If the reports are not paired, then the data has little use to ESMA, since it is neutered in its aim of shining a light of transparency into the opaque world of derivatives trading. “Even if you had a single trade repository, receiving both sides of the report, if the clients do not have the correct UTIs and LEIs [Legal Entity Identifiers], then the trades will never pair,” adds Jude.

 

“The lack of a global LEI is another key issue here,” he continues. “In some jurisdictions sole traders are still allowed to use client codes, which are very difficult, if not impossible, to start pairing, as they are free-format text. A global aggregator would not solve this.

 

“One thing that could, with a global aggregator, is single-sided reporting. This would remove the need to pair trade reports, if that is indeed the reason for introducing an aggregator.”

 

This is another topic that was touched on by Pearson recently.

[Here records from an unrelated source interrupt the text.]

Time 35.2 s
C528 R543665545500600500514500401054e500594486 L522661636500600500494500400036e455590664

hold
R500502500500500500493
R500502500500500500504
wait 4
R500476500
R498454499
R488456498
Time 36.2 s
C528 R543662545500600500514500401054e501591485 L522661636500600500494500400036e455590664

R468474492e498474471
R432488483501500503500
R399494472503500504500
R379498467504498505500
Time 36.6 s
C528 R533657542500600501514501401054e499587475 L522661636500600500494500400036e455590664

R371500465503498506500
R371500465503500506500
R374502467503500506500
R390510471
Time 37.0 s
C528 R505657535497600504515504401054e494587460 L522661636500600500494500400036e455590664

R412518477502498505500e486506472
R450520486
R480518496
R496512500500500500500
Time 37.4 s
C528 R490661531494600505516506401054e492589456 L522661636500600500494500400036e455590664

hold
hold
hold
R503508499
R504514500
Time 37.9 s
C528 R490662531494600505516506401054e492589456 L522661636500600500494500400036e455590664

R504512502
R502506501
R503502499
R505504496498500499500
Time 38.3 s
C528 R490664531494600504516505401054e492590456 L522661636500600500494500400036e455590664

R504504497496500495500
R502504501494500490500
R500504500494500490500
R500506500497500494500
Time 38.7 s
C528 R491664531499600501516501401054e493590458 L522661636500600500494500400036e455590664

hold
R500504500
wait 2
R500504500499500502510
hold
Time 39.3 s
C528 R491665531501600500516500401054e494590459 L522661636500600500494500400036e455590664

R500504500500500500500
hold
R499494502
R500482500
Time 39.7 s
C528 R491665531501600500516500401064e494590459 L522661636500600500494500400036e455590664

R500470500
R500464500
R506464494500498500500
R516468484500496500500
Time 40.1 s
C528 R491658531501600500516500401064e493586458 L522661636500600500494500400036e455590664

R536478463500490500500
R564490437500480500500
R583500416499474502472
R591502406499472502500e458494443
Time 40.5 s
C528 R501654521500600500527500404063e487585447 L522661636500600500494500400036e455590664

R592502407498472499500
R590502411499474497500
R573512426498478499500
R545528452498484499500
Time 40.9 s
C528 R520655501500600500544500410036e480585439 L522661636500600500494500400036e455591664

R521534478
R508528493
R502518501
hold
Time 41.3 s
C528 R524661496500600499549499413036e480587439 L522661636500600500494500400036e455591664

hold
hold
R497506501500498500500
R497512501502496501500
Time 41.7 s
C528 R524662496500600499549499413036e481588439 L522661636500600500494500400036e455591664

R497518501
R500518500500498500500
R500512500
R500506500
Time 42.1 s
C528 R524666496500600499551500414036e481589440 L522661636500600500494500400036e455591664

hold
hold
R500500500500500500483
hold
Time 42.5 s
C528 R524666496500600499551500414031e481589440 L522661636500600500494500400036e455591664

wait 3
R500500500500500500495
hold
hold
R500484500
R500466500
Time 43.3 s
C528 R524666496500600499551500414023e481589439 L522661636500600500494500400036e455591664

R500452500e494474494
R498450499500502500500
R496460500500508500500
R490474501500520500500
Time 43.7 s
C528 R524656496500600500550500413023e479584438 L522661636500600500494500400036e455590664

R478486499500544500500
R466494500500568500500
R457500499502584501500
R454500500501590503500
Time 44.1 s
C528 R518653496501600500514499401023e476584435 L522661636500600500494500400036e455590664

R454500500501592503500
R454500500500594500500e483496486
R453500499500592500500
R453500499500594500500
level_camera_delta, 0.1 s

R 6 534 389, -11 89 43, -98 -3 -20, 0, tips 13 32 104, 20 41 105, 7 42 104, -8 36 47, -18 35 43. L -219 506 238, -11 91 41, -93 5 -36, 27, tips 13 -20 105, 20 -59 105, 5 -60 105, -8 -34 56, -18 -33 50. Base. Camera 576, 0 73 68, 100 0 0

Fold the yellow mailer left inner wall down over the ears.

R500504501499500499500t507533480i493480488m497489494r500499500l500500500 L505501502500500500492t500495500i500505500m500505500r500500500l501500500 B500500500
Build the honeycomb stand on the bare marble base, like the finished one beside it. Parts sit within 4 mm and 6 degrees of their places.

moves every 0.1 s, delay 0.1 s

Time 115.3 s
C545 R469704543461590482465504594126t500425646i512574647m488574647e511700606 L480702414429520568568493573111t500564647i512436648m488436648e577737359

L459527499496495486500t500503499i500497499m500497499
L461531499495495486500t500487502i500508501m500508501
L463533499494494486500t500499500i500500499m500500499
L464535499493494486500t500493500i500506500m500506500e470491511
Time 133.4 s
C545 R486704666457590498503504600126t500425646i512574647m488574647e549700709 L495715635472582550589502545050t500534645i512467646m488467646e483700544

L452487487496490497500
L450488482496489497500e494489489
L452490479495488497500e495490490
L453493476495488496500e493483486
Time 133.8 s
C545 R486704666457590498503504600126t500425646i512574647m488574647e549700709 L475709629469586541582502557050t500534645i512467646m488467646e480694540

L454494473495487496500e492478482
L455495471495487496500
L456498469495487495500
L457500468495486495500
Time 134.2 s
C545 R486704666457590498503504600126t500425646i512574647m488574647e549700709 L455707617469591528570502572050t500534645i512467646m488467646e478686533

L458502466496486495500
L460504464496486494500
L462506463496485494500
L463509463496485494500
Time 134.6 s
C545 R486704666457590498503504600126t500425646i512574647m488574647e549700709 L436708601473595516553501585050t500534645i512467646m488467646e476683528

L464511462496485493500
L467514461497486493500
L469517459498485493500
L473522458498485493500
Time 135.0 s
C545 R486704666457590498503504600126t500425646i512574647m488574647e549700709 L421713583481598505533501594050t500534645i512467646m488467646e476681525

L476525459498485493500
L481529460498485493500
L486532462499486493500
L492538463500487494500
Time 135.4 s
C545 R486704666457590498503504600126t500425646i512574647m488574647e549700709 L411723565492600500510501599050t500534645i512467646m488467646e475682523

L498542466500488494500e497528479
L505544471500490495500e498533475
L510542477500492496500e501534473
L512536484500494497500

In the US, the mandate was introduced with single-sided reporting, so there have been no issues with pairing the reports across the three Swap Data Repositories (US lexicon for trade repository) that exist there, one of which is CME.

 

A move to harmonize the regulatory regimes like this would also make it easier for regulators to take a global view of what is going on, although regulatory equivalence in regards to trade reporting has been far more easily achieved than it has with regards to central clearing rules.

 

Jude also feels that the trade reporting mandate in Europe could be simplified with the removal of Exchange Traded Derivatives from its purview. “There are levels of transparency and risk mitigation that exchanges and clearing houses already undertake,” he reasons. “Further on from this, we believe that all CCPs should provide UTIs to clients. This would vastly improve the pairing process as there would be a consistency to the data. If you had single-sided reporting, then you would remove the need for pairing, but then you would also lose the depth of the data, so I can see why ESMA has requested dual-sided reporting.”

 

The third key issue that Jude identifies during our conversation is the need for porting rules to be put in place, making it easier for clients to switch their trade repository. In the maelstrom that followed the February 12, 2014, go-live date for the mandate, a number of market participants were left dissatisfied with their trade repository solution and sought to change their providers.

 

Due to a lack of porting within the rules, this was not an activity that could be easily undertaken. “It has been quite a problematic mandate,” says Jude. “Many clients signed up with trade repositories are now looking to move, but the lack of portability has really stifled that. We have spoken to ESMA about this and are hoping for porting to be introduced. This will be a good change in the industry, since clients will be able to move trade repository and continue reporting in the same way.”

 

With porting looking likely to be sorted imminently – proposals are with ESMA and a paper on the issue is expected in the coming weeks – the industry can then turn its focus to the outstanding issue of UTIs and their generation and, latterly, the inclusion of ETDs within the mandate.

 

Once these outstanding issues are resolved, CME believes that we will be left with a much more functional trade reporting landscape for Europe.